Enigma wrote: ↑11 Mar 2025, 09:21
I meant 240Hz VRR vs 240Hz No Sync At all (No VRR, No V-Sync, etc)
Do you mean
VRR on + V-SYNC option on vs.
VRR off + V-SYNC option off at x framerate within 240Hz refresh rate?
If so, this has already been tested:
https://blurbusters.com/gsync/gsync101- ... ettings/6/
That 14ms minimum in the "V-SYNC OFF + 238 FPS Limit" result
(aka your VRR off + V-SYNC option off scenario) above means there was a single sample that registered as 14ms, but it wasn't enough to change the average latency over the course of 40 samples.
I.E. that extra 2ms reduction for that single sample was achieved by a tearline
(a portion of the previous and next frame scan appearing simultaneously in a single scanout).
In other words, any latency difference between your two scenarios is determined by whether tearing is present, nothing more.

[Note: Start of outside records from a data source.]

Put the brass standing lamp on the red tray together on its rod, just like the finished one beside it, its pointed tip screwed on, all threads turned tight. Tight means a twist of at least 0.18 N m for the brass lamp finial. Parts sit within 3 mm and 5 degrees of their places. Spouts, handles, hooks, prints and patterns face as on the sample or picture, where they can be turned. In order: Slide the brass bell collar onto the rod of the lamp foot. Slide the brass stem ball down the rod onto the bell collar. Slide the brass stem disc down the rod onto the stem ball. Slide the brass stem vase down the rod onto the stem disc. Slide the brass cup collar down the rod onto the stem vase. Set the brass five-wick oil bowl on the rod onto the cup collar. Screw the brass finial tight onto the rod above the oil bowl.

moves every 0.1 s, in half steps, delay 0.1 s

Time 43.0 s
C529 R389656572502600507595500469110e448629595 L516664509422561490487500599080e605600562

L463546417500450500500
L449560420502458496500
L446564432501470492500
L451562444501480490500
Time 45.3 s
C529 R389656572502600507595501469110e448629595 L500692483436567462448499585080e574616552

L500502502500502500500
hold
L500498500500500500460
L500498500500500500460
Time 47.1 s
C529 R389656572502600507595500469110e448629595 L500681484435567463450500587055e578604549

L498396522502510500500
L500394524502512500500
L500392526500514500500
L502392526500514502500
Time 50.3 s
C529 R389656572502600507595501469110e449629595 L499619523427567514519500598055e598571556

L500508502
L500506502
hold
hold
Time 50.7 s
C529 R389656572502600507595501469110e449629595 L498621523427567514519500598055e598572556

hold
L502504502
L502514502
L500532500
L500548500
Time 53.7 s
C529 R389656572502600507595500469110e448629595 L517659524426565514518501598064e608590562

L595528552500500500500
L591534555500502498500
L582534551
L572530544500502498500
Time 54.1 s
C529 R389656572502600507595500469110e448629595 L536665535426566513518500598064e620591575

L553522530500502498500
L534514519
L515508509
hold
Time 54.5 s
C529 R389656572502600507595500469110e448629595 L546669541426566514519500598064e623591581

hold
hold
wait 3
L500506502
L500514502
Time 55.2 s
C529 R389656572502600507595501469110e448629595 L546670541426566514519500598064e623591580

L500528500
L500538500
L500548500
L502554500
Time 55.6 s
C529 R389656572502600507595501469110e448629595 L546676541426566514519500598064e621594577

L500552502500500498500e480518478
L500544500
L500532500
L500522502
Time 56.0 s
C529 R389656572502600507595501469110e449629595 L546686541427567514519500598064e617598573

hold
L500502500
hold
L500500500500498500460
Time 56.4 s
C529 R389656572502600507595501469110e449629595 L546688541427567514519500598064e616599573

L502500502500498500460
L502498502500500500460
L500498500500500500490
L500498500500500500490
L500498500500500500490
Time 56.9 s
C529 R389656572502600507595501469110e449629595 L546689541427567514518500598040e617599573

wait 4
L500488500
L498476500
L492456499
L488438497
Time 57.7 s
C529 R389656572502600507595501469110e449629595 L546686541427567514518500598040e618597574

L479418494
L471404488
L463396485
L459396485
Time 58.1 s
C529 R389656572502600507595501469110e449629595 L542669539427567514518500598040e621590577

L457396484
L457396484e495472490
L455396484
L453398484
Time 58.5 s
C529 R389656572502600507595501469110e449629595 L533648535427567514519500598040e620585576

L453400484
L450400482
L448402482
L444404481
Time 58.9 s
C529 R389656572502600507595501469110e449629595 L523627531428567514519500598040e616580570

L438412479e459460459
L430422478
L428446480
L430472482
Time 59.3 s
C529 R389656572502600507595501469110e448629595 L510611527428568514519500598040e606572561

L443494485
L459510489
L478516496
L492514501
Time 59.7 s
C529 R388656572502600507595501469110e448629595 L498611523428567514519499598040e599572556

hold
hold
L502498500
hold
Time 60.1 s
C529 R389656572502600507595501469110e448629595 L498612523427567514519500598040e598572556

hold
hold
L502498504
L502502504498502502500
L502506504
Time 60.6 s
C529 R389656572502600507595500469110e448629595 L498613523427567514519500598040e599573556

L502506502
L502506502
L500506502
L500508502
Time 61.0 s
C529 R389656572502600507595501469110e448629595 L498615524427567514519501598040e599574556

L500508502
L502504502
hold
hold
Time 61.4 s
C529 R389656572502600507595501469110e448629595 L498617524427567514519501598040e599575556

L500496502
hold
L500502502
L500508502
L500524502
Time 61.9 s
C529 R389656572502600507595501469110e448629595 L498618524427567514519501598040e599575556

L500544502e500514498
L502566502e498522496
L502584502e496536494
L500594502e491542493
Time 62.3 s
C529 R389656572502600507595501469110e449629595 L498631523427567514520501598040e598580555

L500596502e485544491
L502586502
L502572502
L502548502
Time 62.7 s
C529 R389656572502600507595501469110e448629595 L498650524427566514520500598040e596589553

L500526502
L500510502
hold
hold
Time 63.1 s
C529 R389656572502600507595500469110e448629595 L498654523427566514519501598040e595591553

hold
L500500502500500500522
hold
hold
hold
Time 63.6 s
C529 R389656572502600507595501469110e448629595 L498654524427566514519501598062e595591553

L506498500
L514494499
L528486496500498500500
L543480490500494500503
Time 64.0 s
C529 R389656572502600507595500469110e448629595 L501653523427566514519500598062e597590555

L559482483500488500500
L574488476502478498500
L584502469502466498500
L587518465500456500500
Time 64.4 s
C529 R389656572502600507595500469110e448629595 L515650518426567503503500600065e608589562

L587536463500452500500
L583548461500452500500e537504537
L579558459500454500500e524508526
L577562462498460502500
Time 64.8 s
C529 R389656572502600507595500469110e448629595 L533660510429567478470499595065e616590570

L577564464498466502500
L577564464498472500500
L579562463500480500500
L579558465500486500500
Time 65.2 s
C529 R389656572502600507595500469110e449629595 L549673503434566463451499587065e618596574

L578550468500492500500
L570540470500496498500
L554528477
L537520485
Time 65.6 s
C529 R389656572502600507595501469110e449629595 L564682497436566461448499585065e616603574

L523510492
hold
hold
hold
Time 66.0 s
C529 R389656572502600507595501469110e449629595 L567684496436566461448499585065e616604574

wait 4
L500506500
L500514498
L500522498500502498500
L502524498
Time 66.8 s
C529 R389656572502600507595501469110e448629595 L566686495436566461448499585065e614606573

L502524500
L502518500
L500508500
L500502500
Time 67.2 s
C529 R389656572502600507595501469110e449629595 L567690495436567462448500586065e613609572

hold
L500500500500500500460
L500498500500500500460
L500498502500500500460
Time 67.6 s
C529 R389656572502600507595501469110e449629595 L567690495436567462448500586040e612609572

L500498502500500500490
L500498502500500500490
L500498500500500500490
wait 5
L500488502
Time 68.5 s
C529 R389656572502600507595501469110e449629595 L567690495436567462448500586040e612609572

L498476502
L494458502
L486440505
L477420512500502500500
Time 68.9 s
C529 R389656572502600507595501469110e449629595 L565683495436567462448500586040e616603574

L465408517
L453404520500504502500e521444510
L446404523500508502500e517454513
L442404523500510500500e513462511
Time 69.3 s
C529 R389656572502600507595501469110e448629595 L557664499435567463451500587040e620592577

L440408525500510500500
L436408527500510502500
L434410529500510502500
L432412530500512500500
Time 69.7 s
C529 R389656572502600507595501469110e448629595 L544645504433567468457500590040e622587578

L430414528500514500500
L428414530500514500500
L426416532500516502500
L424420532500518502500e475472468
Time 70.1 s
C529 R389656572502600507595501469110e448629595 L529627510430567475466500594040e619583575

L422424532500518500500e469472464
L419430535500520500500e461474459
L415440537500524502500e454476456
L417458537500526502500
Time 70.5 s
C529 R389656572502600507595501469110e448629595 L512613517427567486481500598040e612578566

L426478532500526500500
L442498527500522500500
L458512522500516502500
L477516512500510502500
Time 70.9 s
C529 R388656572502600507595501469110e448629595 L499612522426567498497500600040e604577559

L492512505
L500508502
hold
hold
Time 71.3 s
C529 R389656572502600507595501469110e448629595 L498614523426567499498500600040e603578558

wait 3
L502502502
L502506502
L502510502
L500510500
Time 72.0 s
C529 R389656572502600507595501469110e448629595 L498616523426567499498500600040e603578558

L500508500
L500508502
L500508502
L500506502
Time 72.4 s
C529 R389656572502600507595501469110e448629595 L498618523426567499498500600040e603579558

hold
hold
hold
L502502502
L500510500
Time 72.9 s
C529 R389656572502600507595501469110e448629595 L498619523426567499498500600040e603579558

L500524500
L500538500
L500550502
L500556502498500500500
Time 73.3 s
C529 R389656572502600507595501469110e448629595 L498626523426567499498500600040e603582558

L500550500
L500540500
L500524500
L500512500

Tearing in and of itself is a latency reducer, but of course the latency reduction is the tearlines themselves, which the average gamer tends to dislikes the look of, hence the use case for syncing methods, VRR included.
As I noted to you in the other thread, VRR has the lowest
tear-free latency possible. Any lower latency
requires tearing. No way around that.